“You are a welcome as an apostle of peace in an age when in an increasingly interdependent world, peace is a much needed voice among us all,” said Mr. Rudd.
“You are welcome as a voice of hope at a time in our planet’s dealings when hope is most needed of all. You are also welcome as a voice for the world’s poor,” he added.
The Pope then delivered a message to the modest crowd who lined the courtyard where the members of the Royal Australian Navy, Army and Airforce had assembled in a cross like formation.
“Ever since the first World Youth Day in 1986, it has been evident that vast numbers of young people appreciate the opportunity to come together to deepen their faith in Christ and to learn more about their Christian faith.”
He described the pilgrims as people who “long to hear the word of God… and take part in an event which brings into focus the high ideals that inspire them... [who] return home filled with hope and renewed in their resolve to contribute to the building of a better world.”

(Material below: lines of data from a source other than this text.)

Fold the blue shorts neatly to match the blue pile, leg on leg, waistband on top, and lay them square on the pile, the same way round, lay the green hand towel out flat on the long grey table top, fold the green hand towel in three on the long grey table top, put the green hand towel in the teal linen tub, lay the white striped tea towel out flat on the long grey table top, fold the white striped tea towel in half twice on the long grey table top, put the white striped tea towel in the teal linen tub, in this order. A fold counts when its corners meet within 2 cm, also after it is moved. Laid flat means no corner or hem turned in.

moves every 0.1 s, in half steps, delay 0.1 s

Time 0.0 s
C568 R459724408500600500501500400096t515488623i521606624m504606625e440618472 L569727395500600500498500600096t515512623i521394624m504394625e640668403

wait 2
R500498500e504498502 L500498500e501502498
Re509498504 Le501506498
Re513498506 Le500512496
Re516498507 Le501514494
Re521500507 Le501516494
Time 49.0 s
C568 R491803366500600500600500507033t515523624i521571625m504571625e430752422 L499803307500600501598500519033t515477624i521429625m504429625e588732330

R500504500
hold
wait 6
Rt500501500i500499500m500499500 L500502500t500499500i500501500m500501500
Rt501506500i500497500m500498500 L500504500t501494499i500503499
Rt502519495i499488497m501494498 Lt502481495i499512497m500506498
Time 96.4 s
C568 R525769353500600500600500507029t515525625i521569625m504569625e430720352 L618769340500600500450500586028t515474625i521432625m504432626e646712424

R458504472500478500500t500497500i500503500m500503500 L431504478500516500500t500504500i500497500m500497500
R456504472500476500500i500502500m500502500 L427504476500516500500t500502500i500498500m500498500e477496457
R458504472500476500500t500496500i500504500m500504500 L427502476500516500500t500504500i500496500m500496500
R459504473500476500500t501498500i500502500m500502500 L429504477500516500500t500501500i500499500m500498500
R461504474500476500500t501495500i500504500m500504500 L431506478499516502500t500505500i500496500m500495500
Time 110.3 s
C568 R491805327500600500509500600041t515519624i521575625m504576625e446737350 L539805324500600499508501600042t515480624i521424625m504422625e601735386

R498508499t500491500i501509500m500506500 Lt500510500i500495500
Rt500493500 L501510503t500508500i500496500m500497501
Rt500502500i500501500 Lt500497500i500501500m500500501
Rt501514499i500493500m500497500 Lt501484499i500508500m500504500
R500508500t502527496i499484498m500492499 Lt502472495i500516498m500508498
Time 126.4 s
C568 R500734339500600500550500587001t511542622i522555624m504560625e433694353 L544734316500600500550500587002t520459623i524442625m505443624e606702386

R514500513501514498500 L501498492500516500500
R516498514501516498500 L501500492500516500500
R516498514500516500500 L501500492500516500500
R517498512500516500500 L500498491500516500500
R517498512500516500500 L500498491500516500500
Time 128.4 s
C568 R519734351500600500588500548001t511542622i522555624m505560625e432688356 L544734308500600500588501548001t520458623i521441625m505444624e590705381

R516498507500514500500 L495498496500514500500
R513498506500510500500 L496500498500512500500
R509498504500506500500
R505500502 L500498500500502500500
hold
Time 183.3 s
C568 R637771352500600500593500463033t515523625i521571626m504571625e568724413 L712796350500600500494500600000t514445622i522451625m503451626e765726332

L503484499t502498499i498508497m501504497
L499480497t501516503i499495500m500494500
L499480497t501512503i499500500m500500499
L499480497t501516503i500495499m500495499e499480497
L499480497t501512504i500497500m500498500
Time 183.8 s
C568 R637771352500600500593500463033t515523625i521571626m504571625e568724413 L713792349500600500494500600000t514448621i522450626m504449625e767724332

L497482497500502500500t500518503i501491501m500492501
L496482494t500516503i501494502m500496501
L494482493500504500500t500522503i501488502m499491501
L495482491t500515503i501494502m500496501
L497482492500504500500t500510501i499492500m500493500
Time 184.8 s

The Pope also used his message to praise the Australian government for its moves to promote reconciliation and its relationship with the Indigenous people of Australia.
“Thanks to the Australian Government’s courageous decision to acknowledge the injustices committed against the indigenous peoples, the Aborigines and Torres Strait Islanders.”
Pope Benedict also spoke of the contribution of European Catholics to the building of the Australian nation “particularly in the fields of education and healthcare.”
He made special mention of the Blessed Mary MacKillop, whose tomb the Pope prayed at immediately after the official welcome.
“I know that her perseverance in the face of adversity, her plea for justice on behalf of those unfairly treated and her practical example of holiness have become a source of inspiration for all Australians.”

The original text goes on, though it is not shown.